Let X be a random variable representing the number of drinkers who prefer Budweiser to Schlitz with total number of drinkers being n.
X \sim Bin(n, p)
From the sample, \hat{p} = 0.54
Therefore, the 95% confidence interval for p is given by,
(\hat{p}-z_{1-\alpha/2}\sqrt{\frac{1}{n}\hat{p}(1-\hat{p})}, \hat{p}+z_{1-\alpha/2}\sqrt{\frac{1}{n}\hat{p}(1-\hat{p})})
where z_{1-\alpha/2} is the upper \alpha/2 point of standard normal variate.
Here, \alpha = 0.05
Therefore, z_{1-\alpha/2} = z_{0.975} = 1.96
The required confidence interval for p is given by
(0.54 - 1.96\times \sqrt{\frac{0.54\times 0.46}{100}}, 0.54 + 1.96\times \sqrt{\frac{0.54\times 0.46}{100}}) = (0.442, 0.638)

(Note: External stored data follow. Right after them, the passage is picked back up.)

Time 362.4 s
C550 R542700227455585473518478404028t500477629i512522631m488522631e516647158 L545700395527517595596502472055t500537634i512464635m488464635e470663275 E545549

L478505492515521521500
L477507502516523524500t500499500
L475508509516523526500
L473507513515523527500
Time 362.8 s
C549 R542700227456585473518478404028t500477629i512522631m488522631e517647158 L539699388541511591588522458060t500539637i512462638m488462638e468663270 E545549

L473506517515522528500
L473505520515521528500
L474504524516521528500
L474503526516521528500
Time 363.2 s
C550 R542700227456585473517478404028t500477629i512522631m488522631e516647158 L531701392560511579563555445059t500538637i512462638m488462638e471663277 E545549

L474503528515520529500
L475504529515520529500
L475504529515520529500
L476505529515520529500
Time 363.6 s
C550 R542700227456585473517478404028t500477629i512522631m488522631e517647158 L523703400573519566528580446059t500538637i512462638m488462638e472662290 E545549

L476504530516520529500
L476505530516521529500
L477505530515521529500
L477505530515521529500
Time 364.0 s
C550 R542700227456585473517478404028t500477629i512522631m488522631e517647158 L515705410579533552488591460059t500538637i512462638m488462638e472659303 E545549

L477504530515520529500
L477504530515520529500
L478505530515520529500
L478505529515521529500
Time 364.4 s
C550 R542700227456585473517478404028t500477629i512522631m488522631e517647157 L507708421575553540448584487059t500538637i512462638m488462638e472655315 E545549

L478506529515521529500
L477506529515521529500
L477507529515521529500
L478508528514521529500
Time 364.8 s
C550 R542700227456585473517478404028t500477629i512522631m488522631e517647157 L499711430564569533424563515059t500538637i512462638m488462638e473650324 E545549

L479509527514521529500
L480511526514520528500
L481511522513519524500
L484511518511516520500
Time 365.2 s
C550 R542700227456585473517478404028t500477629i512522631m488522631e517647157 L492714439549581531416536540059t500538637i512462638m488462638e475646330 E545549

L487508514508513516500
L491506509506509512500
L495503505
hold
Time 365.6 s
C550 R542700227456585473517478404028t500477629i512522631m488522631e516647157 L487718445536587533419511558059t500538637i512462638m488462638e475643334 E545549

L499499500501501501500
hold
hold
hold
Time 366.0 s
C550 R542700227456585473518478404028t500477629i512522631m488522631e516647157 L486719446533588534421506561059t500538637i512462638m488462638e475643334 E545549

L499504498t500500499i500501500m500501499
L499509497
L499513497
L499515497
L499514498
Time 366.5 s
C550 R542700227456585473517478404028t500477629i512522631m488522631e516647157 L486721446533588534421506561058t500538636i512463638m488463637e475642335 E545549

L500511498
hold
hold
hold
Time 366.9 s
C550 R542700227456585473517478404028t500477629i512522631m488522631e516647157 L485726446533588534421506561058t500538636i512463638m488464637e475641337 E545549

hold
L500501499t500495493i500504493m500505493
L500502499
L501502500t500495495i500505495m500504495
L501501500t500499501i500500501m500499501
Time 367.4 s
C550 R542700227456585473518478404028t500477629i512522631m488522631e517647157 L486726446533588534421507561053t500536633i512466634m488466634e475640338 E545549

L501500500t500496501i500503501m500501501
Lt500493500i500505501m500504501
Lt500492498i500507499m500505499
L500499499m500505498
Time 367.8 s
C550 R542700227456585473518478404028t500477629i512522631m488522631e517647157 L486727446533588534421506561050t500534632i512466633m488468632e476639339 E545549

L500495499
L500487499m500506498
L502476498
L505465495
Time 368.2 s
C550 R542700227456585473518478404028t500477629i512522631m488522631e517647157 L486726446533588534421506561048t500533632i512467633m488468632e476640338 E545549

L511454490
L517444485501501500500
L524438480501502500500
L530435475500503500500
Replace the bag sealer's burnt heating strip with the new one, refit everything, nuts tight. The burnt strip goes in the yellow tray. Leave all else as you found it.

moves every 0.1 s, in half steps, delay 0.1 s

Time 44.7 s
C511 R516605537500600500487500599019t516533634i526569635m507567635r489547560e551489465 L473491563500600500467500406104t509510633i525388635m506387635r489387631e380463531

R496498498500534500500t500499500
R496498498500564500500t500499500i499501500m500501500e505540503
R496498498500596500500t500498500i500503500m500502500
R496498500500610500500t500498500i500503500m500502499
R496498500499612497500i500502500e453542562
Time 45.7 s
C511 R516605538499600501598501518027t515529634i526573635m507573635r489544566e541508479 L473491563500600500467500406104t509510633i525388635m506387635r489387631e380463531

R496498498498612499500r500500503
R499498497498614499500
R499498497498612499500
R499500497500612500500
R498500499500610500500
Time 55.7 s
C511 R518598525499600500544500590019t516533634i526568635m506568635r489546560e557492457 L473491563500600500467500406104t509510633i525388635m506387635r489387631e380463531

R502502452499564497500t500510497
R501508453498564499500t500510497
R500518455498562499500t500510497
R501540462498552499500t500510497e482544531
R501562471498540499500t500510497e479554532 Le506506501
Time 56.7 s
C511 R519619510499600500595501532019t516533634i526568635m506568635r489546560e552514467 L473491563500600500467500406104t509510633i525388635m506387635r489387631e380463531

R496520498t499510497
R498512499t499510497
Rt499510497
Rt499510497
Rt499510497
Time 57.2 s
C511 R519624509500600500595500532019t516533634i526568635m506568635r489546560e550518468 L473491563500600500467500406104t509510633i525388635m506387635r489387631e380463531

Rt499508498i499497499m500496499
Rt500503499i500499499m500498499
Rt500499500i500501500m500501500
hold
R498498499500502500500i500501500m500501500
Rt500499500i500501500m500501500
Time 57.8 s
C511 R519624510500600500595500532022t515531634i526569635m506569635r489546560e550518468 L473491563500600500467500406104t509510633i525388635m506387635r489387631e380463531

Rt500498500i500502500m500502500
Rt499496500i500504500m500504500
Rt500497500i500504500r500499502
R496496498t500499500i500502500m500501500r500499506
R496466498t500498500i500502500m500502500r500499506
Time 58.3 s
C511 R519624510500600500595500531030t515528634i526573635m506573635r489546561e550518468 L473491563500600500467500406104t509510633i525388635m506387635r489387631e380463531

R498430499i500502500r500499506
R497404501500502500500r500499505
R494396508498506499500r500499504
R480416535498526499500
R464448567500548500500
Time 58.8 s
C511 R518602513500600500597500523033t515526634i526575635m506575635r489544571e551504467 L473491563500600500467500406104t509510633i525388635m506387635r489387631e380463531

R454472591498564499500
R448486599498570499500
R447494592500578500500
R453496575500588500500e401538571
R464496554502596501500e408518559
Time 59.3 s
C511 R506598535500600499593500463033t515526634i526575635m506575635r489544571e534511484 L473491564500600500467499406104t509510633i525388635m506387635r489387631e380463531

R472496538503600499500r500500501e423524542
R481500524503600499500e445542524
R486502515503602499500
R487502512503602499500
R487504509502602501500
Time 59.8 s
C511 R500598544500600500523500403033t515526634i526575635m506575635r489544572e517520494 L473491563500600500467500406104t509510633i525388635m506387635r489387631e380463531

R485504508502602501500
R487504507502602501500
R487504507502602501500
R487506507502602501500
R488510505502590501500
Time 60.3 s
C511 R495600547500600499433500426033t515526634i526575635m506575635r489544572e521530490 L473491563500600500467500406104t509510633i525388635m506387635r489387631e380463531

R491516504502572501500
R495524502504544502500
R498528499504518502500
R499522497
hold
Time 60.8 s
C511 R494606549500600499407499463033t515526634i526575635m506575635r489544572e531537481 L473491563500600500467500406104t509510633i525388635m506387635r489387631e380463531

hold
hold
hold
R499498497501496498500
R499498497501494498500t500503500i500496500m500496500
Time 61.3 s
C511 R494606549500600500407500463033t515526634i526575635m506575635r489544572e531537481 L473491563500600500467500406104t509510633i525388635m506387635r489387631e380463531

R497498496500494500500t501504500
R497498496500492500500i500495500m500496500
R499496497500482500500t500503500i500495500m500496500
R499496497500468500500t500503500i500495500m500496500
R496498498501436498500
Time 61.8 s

Since the lower bound of the interval is less than 0.50 and upper bound is more than 0.50, therefore the two parties will use these bounds to glorify their brand. Budweiser will use the upper bound = 0.638 to say that the true proportion may be more than 0.5 indicating their beer is more preferred by the people. On the other hand, the lower bound = 0.442 will be used by the Schlitz to show that the true proportion may have values less than 0.5 indicating higher proportion of people favors their brand.